CR: If people come into the studio, they get that depth. I think, even with all the different digital options, the idea of us in a wooden studio with brushes and pots of paint, that really speaks to people.

What’s the atmosphere like in the studio when you’re painting?

TM: I like to work at night because the phone’s not ringing, there’s nobody coming round, you’re just on your own. So I’ll put music on, I normally like a glass of red and if I feel [painting], I’ll do it.

CR: If I look out the window, I can see Tom dancing around, waving brushes and listening to his jazz, with the fire roaring behind him. I’m much quieter and calmer. I like listening to music but I like to be by myself, quite focused and quite quiet. 

Are there ever any points of contention when collaborating on a painting?

TM: We had an argument after six years about this rule where I would do underpainting and then I would put a little bit of masking tape on the painting, which meant, ‘Don’t paint over this bit because it’s really good’. I’d gone out somewhere one day and it had gone. I looked at Christine and she said, “I know you spent all night doing this pattern along the bottom, but it’s turned into a landscape and I put a wall here and that needs to be a path. It had to go.” It’s not about what you did or what I do, it’s about the painting.

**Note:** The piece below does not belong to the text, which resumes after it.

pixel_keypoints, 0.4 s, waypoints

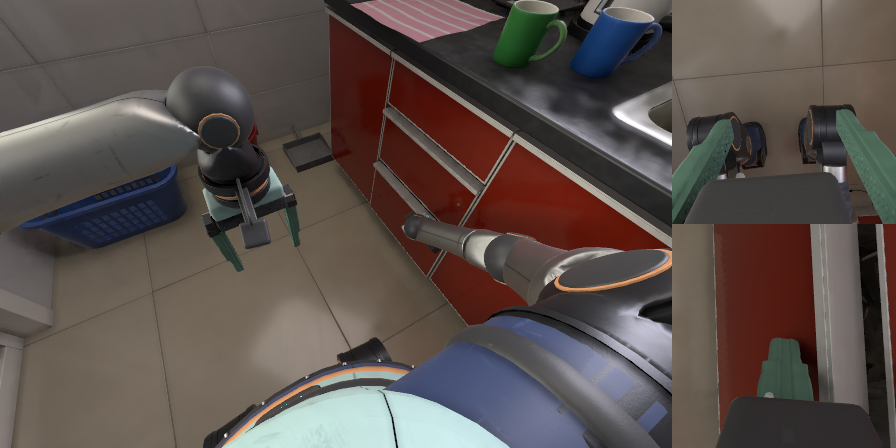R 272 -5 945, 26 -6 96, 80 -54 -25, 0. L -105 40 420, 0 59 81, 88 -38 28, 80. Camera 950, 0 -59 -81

CR: For me, composition is the fascinating thing. You can’t keep little holes. Little notes saying, “Leave this bit”. It’s not going to work. You’ve just got to wait for him to leave.

There’s a lot of common themes in your work: sea views, scenes from your travels and local landscapes, as well as still life (with fish often featuring). Why do these subjects particularly appeal to you?

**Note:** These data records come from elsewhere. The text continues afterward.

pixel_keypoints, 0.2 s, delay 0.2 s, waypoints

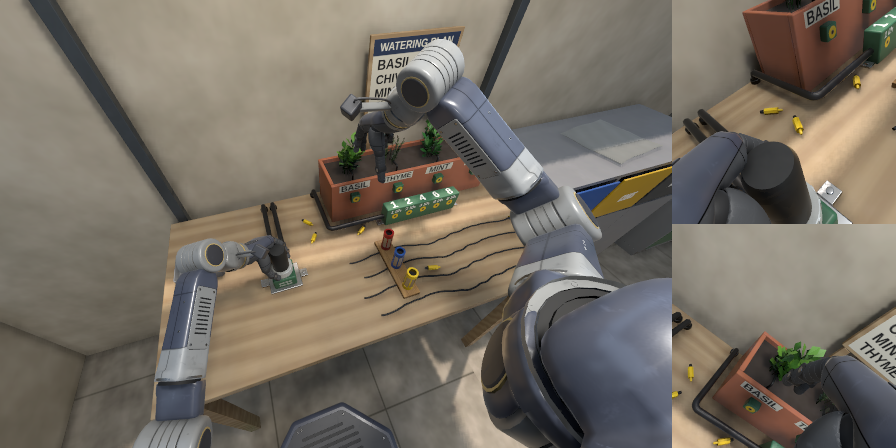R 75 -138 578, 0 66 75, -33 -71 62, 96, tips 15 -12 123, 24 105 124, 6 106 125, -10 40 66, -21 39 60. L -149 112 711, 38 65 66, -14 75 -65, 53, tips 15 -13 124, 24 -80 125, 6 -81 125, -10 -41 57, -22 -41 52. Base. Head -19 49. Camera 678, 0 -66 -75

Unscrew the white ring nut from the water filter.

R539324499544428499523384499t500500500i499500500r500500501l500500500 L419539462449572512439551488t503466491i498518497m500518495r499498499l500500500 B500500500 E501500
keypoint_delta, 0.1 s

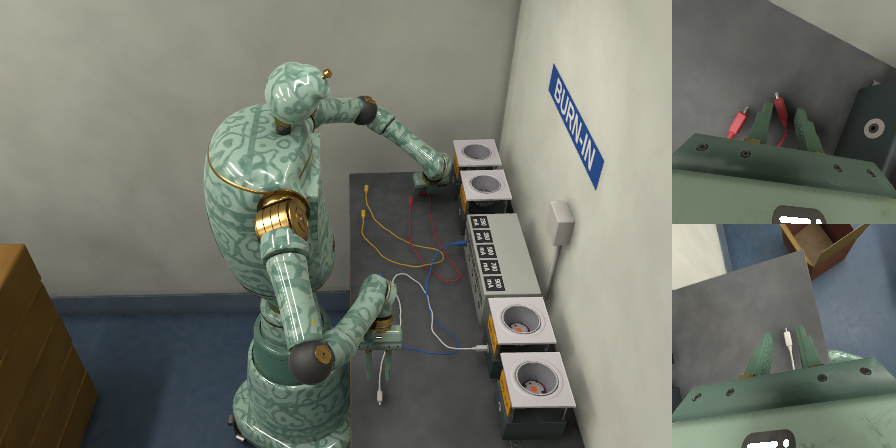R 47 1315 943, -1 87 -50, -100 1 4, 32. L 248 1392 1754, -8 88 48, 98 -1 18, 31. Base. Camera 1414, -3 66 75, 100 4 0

CR: I paint my life and paint our life, and we travel a lot. I collect a lot of ceramics and textiles. A lot of the paintings are just fed by views or images of places that we’ve been or are staying. We always take sketchbooks and paints with us. The still-life imagery are just the ones I find the most fun. I love the fish — I find them amusing — and all the fruit you can scatter through a composition. It comes back to the rigor of composition: they don’t feel like significant imagery in terms of meaning, it’s more shape and colour and how it fits together. 

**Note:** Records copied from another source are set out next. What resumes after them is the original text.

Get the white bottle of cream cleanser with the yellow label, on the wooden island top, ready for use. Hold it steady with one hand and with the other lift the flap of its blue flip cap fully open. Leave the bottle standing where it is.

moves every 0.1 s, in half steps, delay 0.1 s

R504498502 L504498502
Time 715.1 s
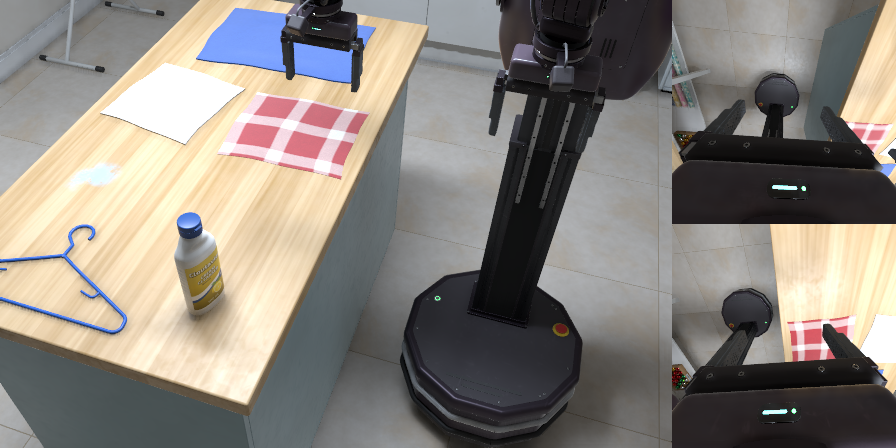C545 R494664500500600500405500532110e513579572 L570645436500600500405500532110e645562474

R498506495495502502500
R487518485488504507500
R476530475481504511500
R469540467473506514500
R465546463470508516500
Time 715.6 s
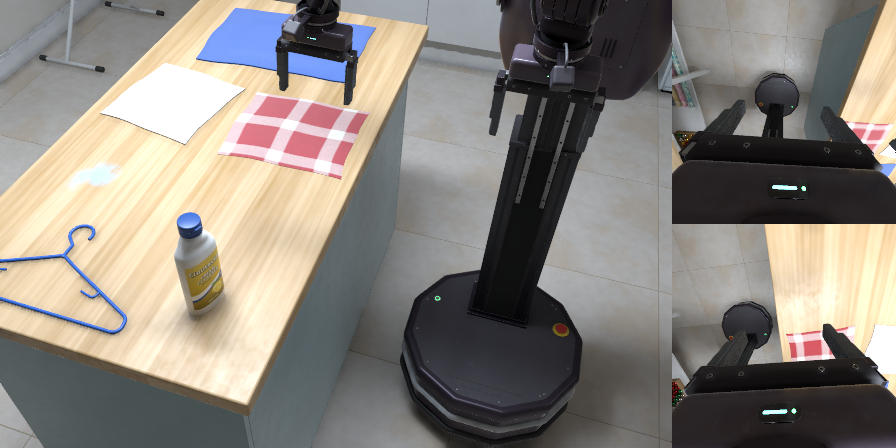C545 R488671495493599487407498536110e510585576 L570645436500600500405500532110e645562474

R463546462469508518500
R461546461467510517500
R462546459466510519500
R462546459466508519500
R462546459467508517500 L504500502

The theme you forefront most clearly is joyfulness. What does that mean when you’re standing in front of the canvas?

CR: It’s a space to make something beautiful and joyous, full of energy and love. Hopefully it gives the people who take these paintings home that same feeling. That’s what painting’s for, to me: hopefully conveying to other people the fun we had making them. I think there’s a place for artist therapy and deep, meaningful political statements — the art world is as big and varied as you want to make it — but, for us personally, it’s about instant impact. No explanation needed. It’s colour, it’s joy, it’s fun. And that’s what we’re after.